Anti-abortion extremists reject scientific knowledge in these fields because they perceive it as threatening Christian faith (per Biblical literalism). Likewise, they oppose abortion as part of their faith-based, ideological opposition to modernity and, with it, democracy. They are explicit in their beliefs that rights derive from God, not a compact among people, and that life is a gift from God not to be refused by abortion.
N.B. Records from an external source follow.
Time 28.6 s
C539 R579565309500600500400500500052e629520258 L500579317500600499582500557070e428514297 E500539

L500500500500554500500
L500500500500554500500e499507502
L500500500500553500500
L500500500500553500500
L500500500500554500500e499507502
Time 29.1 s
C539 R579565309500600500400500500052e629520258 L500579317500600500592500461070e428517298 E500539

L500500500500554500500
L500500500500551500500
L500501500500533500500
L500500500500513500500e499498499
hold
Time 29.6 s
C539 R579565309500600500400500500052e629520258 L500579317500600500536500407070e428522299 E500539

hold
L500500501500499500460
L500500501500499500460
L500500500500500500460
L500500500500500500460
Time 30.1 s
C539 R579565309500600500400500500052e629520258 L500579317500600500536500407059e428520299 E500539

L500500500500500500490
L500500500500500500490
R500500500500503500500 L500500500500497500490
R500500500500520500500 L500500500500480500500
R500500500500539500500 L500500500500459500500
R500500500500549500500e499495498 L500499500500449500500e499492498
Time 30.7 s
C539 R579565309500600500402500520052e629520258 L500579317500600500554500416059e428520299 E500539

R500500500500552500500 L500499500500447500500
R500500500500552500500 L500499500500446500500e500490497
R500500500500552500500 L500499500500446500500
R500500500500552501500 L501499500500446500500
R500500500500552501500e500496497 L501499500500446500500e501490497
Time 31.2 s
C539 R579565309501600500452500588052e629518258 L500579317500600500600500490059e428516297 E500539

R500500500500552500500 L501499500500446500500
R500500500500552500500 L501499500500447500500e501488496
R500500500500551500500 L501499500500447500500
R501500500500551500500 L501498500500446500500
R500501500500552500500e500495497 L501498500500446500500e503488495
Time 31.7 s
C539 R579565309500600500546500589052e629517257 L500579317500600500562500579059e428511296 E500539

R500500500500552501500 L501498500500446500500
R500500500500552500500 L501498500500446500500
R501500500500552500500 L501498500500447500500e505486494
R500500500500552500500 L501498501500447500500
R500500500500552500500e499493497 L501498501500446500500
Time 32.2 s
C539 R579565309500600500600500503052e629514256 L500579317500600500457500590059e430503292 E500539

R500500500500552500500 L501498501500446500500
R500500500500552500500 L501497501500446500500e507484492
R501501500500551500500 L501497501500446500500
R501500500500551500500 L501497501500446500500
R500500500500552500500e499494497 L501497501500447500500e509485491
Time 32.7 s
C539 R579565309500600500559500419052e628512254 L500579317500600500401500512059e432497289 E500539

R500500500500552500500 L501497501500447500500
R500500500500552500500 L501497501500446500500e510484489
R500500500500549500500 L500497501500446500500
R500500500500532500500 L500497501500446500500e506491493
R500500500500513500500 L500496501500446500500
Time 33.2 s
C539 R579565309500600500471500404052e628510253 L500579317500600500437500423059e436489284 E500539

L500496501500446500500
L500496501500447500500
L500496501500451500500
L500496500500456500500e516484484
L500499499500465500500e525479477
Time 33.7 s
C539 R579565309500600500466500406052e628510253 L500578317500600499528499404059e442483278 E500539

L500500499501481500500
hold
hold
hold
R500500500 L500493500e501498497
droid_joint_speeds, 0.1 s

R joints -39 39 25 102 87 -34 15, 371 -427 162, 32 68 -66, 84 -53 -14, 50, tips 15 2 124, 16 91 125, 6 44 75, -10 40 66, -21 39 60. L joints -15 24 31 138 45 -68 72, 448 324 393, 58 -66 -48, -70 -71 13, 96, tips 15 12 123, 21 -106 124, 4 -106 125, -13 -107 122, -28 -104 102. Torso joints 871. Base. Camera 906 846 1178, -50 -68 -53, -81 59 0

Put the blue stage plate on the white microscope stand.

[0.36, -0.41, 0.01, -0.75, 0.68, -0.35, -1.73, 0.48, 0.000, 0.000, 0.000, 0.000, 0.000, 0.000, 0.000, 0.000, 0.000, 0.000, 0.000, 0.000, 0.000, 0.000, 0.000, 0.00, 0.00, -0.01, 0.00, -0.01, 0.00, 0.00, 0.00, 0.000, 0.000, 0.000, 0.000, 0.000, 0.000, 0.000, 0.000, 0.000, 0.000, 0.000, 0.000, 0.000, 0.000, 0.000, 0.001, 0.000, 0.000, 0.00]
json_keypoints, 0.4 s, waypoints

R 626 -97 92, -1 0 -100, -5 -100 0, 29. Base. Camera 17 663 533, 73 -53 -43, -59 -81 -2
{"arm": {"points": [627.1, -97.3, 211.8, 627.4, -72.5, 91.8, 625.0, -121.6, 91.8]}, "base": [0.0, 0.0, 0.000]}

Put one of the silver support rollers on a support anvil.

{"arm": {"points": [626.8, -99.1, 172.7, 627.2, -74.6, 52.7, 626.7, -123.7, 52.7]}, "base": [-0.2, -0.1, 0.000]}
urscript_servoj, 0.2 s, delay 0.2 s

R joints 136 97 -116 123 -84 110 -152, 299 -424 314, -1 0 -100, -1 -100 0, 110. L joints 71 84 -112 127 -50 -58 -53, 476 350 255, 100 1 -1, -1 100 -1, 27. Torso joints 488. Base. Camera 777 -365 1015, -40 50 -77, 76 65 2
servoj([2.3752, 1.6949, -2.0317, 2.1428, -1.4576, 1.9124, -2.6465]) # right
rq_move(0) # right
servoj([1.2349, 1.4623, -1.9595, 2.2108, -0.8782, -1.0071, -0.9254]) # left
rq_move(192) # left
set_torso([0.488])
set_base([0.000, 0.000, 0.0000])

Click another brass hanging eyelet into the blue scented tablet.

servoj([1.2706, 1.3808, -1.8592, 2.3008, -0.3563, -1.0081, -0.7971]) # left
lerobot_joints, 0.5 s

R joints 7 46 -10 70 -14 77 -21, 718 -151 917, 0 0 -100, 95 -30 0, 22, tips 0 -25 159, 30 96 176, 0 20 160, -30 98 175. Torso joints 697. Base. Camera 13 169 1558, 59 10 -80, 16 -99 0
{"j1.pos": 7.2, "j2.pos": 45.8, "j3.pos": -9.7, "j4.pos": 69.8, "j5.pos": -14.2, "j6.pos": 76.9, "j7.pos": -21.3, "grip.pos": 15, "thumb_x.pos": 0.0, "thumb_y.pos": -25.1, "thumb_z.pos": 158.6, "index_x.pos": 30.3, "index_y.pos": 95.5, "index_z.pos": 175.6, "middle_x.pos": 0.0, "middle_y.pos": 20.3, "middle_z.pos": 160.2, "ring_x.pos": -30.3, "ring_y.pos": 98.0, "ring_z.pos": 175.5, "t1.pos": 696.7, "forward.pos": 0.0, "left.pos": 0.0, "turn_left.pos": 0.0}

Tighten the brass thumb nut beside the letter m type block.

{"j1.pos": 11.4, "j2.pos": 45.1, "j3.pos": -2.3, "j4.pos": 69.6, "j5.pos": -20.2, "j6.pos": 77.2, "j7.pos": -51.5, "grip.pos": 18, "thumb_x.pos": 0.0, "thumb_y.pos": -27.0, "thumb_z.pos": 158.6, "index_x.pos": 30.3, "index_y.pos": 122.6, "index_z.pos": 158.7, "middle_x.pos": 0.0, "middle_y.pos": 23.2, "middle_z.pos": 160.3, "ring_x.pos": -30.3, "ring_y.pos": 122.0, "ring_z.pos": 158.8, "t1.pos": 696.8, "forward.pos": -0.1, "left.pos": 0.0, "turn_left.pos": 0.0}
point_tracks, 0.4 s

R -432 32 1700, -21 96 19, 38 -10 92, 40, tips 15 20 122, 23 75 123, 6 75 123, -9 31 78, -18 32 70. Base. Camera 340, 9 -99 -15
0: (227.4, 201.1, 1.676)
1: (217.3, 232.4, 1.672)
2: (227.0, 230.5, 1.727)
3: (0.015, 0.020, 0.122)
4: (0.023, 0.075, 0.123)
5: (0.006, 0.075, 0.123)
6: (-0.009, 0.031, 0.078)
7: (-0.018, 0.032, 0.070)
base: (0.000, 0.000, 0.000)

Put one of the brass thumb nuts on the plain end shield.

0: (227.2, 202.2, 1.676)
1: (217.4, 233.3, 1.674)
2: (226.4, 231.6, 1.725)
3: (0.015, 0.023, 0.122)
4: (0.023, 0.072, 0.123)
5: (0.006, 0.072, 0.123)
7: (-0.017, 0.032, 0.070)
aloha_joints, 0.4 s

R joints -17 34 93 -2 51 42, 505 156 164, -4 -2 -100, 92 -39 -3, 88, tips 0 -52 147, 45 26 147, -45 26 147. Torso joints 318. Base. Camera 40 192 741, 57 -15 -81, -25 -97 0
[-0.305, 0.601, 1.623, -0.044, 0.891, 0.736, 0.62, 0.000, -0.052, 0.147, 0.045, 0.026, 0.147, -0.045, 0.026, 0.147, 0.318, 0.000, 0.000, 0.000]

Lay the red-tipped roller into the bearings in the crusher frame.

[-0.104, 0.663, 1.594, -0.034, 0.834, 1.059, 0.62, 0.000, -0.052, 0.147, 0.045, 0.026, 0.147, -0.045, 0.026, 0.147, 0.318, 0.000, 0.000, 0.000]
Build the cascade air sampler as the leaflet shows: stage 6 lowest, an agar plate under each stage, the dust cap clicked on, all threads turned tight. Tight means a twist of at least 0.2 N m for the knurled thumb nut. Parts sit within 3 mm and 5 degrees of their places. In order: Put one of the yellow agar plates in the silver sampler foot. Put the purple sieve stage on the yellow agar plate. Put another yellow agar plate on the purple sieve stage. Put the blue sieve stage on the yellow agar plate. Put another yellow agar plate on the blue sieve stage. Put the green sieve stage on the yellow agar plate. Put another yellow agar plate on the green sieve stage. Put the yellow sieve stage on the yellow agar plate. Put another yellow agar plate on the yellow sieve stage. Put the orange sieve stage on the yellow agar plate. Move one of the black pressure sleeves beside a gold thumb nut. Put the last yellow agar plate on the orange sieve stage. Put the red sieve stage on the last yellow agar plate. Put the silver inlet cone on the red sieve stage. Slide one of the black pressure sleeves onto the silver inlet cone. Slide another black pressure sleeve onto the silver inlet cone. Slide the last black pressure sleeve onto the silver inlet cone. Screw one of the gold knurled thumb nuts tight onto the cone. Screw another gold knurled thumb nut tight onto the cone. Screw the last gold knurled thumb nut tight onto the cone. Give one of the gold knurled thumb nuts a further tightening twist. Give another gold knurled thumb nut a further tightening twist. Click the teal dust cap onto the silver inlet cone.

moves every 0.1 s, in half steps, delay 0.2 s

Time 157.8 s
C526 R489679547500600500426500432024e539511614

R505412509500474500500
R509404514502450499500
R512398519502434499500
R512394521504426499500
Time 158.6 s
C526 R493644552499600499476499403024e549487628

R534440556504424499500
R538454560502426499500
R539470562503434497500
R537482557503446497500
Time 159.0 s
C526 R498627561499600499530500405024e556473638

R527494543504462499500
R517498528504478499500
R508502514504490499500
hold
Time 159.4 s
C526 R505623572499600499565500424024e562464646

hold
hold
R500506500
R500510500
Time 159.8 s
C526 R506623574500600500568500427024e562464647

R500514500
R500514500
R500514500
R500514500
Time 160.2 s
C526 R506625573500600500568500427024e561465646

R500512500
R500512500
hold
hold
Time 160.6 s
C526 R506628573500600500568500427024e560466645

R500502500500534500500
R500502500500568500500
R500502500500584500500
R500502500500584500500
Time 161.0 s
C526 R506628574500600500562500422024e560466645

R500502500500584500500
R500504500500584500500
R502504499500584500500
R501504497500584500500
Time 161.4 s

Ultimately, anti-abortion extremists prefer the Bible to the Constitution, theocracy to democracy.
Blinded by their faith, anti-abortion extremists do not see the barbarous consequences of their now-central legislative initiative. Logically, personhood amendments are the political extension of their radical redefinition of the beginning of life. They have urged such amendments to some state constitutions and to the US Constitution. They do not recognize the perverse implication of such personhood-at-conception amendments. If a zygote, embryo, or fetus be defined as a person with all a person’s rights and privileges, then its threat to a woman’s health or life would constitute grounds for abortion as a mother’s act of self-defense against her child.
An anti-abortion position by itself should not determine one’s vote. Indeed, most people are, as they have always been, against abortions. But the extreme anti-abortion position, which makes no exceptions for rape, incest, or a women’s health or life, is symptomatic of an ideological mindset unsuited for democratic government. It sets religious dogma and dogmatism above political rights and personal freedom, and suggests a tendency toward similarly anti-modern biases on important issues in other areas. An advocate or supporter of this extreme anti-abortion position is not worth considering for anything but rejection at the ballot box.